The alienation of Catholics from church authorities is heightened by the sexual abuse crisis in the church. Thousands of children – male and female – were systematically abused in Catholic schools and institutions run by priests and Brothers and to a lesser extent by nuns. Disgraceful beyond words, the clerical garb was used to empower predators to have their way with young innocent boys and girls.
The men in the multi-colored robes instead of removing the culprits and handing them over to the civil authorities transferred them to other parishes or schools where, inevitably, the abuse continued. In recent times as the church has been forced to become more transparent, the depth and extent of the abuse, stretching to the highest levels in the church, has left the membership stunned.
How could such awful abuse of vulnerable children take place and then be covered up by powerful men of the cloth whose main instinct was to protect not the children but the institution?

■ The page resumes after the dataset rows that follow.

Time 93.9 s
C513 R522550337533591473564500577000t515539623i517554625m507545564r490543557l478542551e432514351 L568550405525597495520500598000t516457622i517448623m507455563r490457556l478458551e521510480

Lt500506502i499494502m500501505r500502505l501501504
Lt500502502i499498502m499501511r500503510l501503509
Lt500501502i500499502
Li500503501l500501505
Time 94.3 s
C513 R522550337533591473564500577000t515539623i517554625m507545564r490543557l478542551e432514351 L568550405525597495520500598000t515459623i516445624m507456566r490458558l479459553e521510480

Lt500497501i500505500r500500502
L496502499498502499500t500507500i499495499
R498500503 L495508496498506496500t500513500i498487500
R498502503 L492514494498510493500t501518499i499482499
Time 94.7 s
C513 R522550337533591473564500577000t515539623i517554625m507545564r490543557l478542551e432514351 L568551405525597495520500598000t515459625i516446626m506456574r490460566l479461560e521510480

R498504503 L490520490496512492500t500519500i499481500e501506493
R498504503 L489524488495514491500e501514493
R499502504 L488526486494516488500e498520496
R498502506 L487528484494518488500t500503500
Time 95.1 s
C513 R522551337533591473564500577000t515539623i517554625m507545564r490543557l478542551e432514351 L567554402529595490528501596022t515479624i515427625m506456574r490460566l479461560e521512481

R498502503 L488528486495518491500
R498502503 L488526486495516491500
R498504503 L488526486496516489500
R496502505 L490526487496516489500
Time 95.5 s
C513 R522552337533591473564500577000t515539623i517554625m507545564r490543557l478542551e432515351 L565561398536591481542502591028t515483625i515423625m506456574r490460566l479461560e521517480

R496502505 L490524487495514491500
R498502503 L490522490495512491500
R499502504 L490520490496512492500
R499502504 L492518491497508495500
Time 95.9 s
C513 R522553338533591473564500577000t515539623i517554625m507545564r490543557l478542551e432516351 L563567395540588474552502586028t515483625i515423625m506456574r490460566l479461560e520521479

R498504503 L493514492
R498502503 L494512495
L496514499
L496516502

The hierarchical structure of the church was revealed in scandalous disarray, a complete shambles. Nobody took responsibility for all the malfeasance against children. Many Catholics pointed out that if parents or grandparents were making the decisions about dealing with predator clerics instead of male celibates, the crisis would have been handled maturely and with an eye towards the safety of the children not the protection of the institution.
About 700,000 Catholics in America and even higher percentages in other Western countries leave the church every year out of disgust for – among other matters - its corrupt hierarchical culture. Perhaps the Spirit’s promptings now point in the direction of a clear democratic approach, abandoning the failed hierarchical model in favor of meaningful inclusion and participation at all levels of decision-making.